We know how to input all the fancy Unicode mathematics symbols, but a simple text file in markdown still does not have nearly the sophistication of a Latex document — and for the most part that is a good thing. When complexity is not needed, it is nice to keep it at a safe distance. Sometimes, however, you really need to typeset some complicated equation; with sums indexing over uncountable sets and beautiful fractions whose denominator tend to zero. Or maybe you have a killer, commutative diagram which you have to typeset in xypic?

In any case you might happen to be typing and by new habit you happen to type the unicode character ℝ in stead of `\mathbb{R}`

. What happens next is that your latex compiler starts yelling at you.

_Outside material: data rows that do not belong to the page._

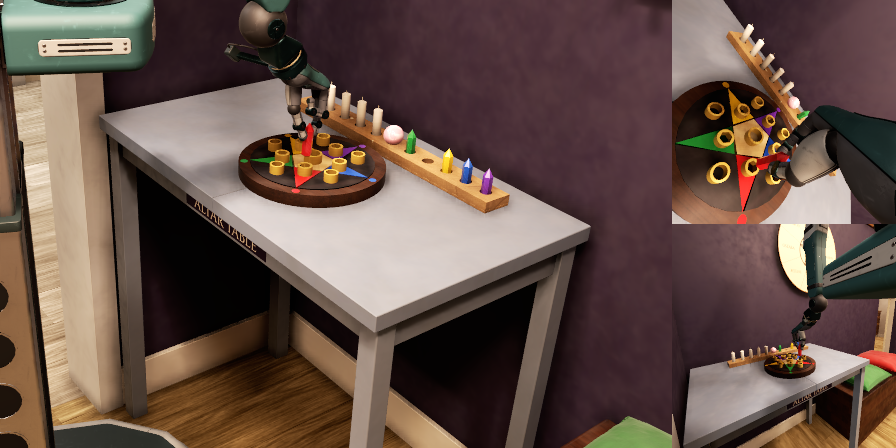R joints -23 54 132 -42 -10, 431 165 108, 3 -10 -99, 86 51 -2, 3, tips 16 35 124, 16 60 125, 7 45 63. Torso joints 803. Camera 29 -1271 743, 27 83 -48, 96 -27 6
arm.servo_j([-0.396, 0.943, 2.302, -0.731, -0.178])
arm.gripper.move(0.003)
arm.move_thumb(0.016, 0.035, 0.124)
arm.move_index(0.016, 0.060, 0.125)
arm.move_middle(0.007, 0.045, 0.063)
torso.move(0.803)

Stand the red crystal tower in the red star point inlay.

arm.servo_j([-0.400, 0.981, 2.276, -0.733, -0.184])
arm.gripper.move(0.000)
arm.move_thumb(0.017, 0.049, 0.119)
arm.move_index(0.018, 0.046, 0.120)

`! Package inputenc Error: Unicode char \u8:ℝ not set up for use with LaTeX.`

Why is this? You dutyfully had `\usepackage[utf8]{inputenc}`

. Is that not enough? Clearly, not.

Turns out, this is a call for action. If you want to use fancy UTF-8 symbols in Latex, you must configure how they are interpreted. This is a good thing, because you can let your own personal preferences decide how it should work.

WikiBooks helpfully explains how this is done. All you need to do is to declare each symbol you want to use at the top of your document. The declations look like this:

`\DeclareUnicodeCharacter{211D}{\ensuremath{\mathbb{R}}}`

The `211D`

is the Unicode code point of ℝ.

*Notice* that we use `\ensuremath{}`

in order to make sure that the symbol is used in math mode. This allows us to type a naked ℝ in the middle of the text without surrounding it with dollar signs.

What? Is your preamble already too crowded to find your `\author`

declaration? Then better put all the symbol declarations in a `.sty`

file and include it as a package.

`\usepackage{utf8-symbols}`

To make life easier for myself, I wrote this little ten-line rc-script to add new entries in such a sty-file. Just run it, type your symbol and the associated Latex command, and it will generate an entry as described in the wikibook. The script uses the XCompose file from this article to look up the code of the symbol you typed, so make sure to have it before running the script.

You can download my current utf8-symbols.sty if you want a starting point for your own.

Here is an example latex file which uses it:

```
\documentclass[a4paper,12pt]{article}
\usepackage[utf8]{inputenc}
\usepackage{utf8-symbols}
\usepackage{amsmath}
\usepackage{amssymb}
\title{Lorem ip-∑}
\begin{document}
Lorem ipsum dolor sit amet, consectetur adipiscing elit, sed do eiusmod
tempor, π, incididunt ut labore $2^n = ∑_{0 ≤ i < n} 2^i + 1 $ et dolore
magna aliqua. Ut enim ad minim veniam, quis nostrud exercitation
ullamco laboris nisi ut aliquip ex ea commodo consequat. Duis aute
irure dolor in reprehenderit in voluptate velit esse cillum dolore eu
fugiat nulla pariatur $0 = 1 + e^{π i}$. Excepteur sint occaecat
cupidatat non proident, sunt in culpa qui officia deserunt mollit anim
id est laborum.
\begin{align}
&f : ℝ → ℝ² \\
&f(x) ≔ (x² , \lim_{a → x⁺} e^{-\frac 1 a})
\end{align}
\end{document}
```

Reading it still takes a bit of Latex knowledge. However, it makes it a bit easier to skim a formula.

*Exercise:* Write a script that reads the assignments in utf8-symbols.sty and automatically replaces the latex commands with the corresponding Unicode symbols. This is useful for updating old files.